Insert Idempotency
Since Timeplus Enterprise v2.4 there are new settings idempotent_id
and enable_idempotent_processing
:
- INSERT INTO .. SETTINGS idempotent_id='..' VALUES ..
- SELECT .. FROM .. SETTINGS enable_idempotent_processing=true
These settings allow you to define a unique ID for each batch INSERT. Sending the data with the same value of idempotent_id won't result in duplicated data in the target stream. You can retry safely with those settings.
Here is an example.
Create a stream for testing
Let's create a stream with 2 columns:
CREATE STREAM test_stream(`i` int, `v` string)
This is an append-only stream. You can insert duplicated data, e.g.

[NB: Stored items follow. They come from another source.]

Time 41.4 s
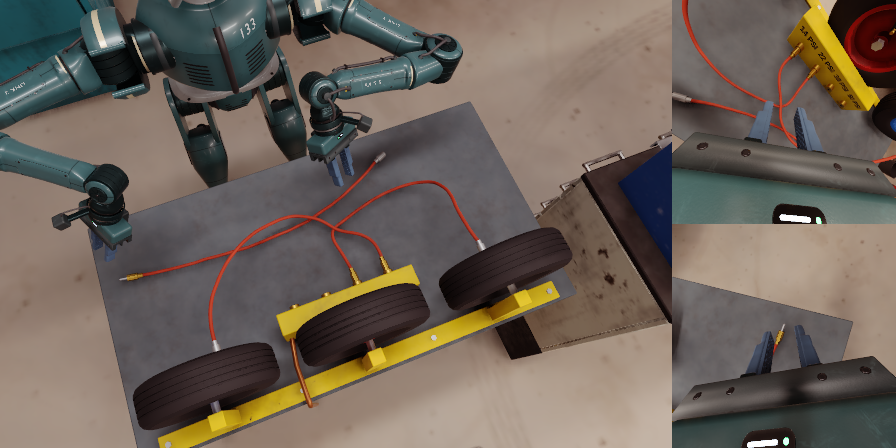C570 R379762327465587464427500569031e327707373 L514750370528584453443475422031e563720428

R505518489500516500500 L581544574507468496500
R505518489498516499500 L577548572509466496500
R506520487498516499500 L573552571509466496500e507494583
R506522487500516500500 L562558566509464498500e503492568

INSERT INTO test43_stream (i, v) VALUES (1, 'a') (1, 'a')
Insert with idempotent_id
Recreate the stream if you have inserted any data. You can run the following SQL multiple times:
INSERT INTO test_stream (i, v) SETTINGS idempotent_id = 'batch1' VALUES (1, 'a') (2, 'b');
Then run
SELECT count() FROM table(test_stream)
You will get 2.
If you remove SETTINGS idempotent_id = 'batch1'
and run the SQL again, duplicated data will be inserted.

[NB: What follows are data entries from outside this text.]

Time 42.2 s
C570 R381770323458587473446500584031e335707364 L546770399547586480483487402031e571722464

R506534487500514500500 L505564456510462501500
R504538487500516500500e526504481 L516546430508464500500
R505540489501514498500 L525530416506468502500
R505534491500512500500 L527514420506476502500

If you push data to Timeplus via REST API, you can also set x-timeplus-idempotent-id
in the HTTP header.
Streaming SQL with enable_idempotent_processing
When you insert data with idempotent_id
, querying the stream with table
function will retrieve the historical data of the stream, without duplication. However if you run:
SELECT count() FROM test_stream
Every time you run the INSERT SQL, no matter with idempotent_id
or not, a bigger count number will be returned. To enable idempotent processing, set the flag to true in the Streaming SQL, e.g.
SELECT count() FROM test_stream SETTINGS enable_idempotent_processing=true;
With this setting, your Streaming SQL will only emit results when it accepts new data.
max_idempotent_ids
Timeplus keeps a set of idempotent IDs in the memory and on the disk. By default the maximum number of idempotent IDs is 1000 (per stream). As an advanced setting, before you start the server for the first time, you can set max_idempotent_ids
to a different value in the /server/config.yaml
then start the server. Each node in the cluster should set the same value of max_idempotent_ids
.